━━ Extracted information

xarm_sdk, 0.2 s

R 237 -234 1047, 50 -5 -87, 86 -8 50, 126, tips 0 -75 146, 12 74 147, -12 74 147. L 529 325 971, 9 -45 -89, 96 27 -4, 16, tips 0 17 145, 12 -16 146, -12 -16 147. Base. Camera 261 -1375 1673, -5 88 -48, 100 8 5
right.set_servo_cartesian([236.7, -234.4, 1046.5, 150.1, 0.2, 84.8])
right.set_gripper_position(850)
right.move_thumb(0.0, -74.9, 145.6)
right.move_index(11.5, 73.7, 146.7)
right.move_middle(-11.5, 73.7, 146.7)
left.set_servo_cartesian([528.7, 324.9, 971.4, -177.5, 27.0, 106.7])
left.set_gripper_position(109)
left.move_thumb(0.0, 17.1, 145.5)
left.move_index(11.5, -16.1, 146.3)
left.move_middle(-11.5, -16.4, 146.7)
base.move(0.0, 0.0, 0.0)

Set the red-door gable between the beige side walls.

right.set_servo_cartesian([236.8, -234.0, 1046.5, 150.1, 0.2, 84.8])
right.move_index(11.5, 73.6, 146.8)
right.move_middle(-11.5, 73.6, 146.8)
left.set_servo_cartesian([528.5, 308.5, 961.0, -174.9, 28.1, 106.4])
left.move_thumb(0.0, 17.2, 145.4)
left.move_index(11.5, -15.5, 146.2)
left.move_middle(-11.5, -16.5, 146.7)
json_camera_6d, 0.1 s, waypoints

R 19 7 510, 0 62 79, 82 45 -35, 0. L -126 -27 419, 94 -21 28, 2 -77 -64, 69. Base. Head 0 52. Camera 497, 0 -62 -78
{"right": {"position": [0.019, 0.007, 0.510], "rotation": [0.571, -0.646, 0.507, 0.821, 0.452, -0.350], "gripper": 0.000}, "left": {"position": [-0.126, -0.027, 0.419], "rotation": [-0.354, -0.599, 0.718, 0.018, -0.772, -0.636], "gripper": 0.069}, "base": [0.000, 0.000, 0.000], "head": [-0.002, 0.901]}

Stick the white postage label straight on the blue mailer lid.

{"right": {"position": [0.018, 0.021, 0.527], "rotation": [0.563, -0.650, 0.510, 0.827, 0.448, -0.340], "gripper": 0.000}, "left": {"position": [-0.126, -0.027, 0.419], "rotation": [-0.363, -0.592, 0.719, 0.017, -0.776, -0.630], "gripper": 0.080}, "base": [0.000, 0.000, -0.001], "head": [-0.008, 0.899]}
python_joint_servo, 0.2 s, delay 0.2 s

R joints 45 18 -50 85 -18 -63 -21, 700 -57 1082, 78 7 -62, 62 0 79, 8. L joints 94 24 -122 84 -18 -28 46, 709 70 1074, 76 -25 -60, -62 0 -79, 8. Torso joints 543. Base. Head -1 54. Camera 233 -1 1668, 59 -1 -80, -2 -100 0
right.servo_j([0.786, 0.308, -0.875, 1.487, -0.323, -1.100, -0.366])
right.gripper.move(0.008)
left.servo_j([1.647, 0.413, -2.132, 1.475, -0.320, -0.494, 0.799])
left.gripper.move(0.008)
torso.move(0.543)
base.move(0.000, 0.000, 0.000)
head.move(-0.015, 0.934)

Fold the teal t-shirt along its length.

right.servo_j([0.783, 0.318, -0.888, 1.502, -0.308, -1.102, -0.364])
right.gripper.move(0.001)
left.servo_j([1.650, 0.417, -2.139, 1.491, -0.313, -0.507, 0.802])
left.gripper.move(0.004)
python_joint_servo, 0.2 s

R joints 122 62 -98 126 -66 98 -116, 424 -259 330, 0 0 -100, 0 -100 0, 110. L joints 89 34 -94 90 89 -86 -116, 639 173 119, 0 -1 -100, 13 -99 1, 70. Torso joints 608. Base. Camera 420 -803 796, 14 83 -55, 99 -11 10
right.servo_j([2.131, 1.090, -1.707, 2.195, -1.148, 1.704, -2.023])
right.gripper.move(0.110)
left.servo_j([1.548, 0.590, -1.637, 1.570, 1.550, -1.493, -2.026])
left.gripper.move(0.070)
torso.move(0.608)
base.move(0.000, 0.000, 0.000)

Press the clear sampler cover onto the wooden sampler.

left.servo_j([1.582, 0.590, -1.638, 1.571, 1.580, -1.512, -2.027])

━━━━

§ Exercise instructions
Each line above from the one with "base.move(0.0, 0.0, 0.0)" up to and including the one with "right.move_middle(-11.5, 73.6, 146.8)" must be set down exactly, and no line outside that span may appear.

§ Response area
base.move(0.0, 0.0, 0.0)

Set the red-door gable between the beige side walls.

right.set_servo_cartesian([236.8, -234.0, 1046.5, 150.1, 0.2, 84.8])
right.move_index(11.5, 73.6, 146.8)
right.move_middle(-11.5, 73.6, 146.8)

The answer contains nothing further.